Commentaries posted do not necessarily represent the opinion of LDN.
 Any opinions expressed are those of the writers.


Mo’ money, mo’ problems? Illinois schools prefer flexibility and fewer mandates
Send a link to a friend  Share

[April 15, 2015]  By Benjamin Yount 

SPRINGFIELD, Ill. — As Illinois schools look to absorb a $150 million budget cut, local districts are asking for two things: flexibility and a break from state mandates.

“I personally wish they would just stop throwing things at school districts,” El Paso-Gridley Superintendent Mike Lindy said.

Lindy’s schools, and the nearly 900 other school districts in Illinois, started the 2014 school year with 24 new mandates and may start the 2015 school year with 19 more.

Illinois’ school mandates cover everything from teaching special needs students, which is expensive, to a relatively cheap required lesson in October on Lief Erickson.

“One of the mandates that they’re underfunding is transportation,” Lindy said. “(Of course) we’re going to continue to transport our kids…We’re going to find a way.”

Lindy’s budget for his rural, downstate district is just over $11 million, and transportation costs are almost $1 million.

The Illinois State Board of Education late last month announced it would not pay the final two mandated categorical payments to schools. The categorical payments supplement general state aid, and cover the cost of the dozens of requirements ISBE and the state Legislature place on local schools.


Not getting the last two payments for school buses is going to hurt, Lindy said.

ISBE blames the categorical payment cut on Illinois’ dire fiscal situation.

Illinois Gov. Bruce Rauner was forced to close a $1.6 billion budget gap by sweeping special funds, and imposing a 2.25 percent across-the-board cut.

That 2.25 percent cut essentially wiped out the final categorical payment to schools.

But it’s not just a lack of payment for required classes or services.

[to top of second column]

State Sen. Chapin Rose, R-Mahomet, said both the Legislature and state board hamper local schools with dozens of other mandates on how they can manage their money.

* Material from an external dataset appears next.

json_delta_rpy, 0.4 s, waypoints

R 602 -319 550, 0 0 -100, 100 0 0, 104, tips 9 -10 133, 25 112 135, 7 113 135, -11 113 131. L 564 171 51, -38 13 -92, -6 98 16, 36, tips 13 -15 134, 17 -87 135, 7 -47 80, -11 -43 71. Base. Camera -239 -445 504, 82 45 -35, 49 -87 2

“We require schools to hold all of their (dollars) in different funds. You know a fund here, a fund there, a fund for this, a fund for that” Rose said. “What (schools) are really clamoring for…is flexibility.”

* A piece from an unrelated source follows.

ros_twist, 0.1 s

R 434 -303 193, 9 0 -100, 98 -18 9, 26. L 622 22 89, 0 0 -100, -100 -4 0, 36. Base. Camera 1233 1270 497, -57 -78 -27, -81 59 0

Requiring schools to silo money into dedicated funds is supposed to prevent underfunding, but Rose said it makes Illinois’ school funding problem worse.

Rose said local schools could survive a few cuts in categorical funding, if the state gave districts the ability to manage their money as they see fit.

“You’ve told them ‘You can spend this amount of money on this thing’,” Rose said of the required classes and the required fiscal mandates. “(General education funding) is where they have the freedom and flexibility to adjust to what’s happening.”

Rose has proposed a package of mandate reforms, but the idea has been bottled up as Illinois lawmakers talk about a different plan that would overhaul how Illinois pays for the entire public school system in the state.

Rose said, often, schools don’t need more money, just more discretion in how to spend what they already have.

“You have school districts that end up having more money left over in certain (mandated budget) lines, but they can’t then turn around and hire a teacher to lower class size. That’s crazy,” Rose said.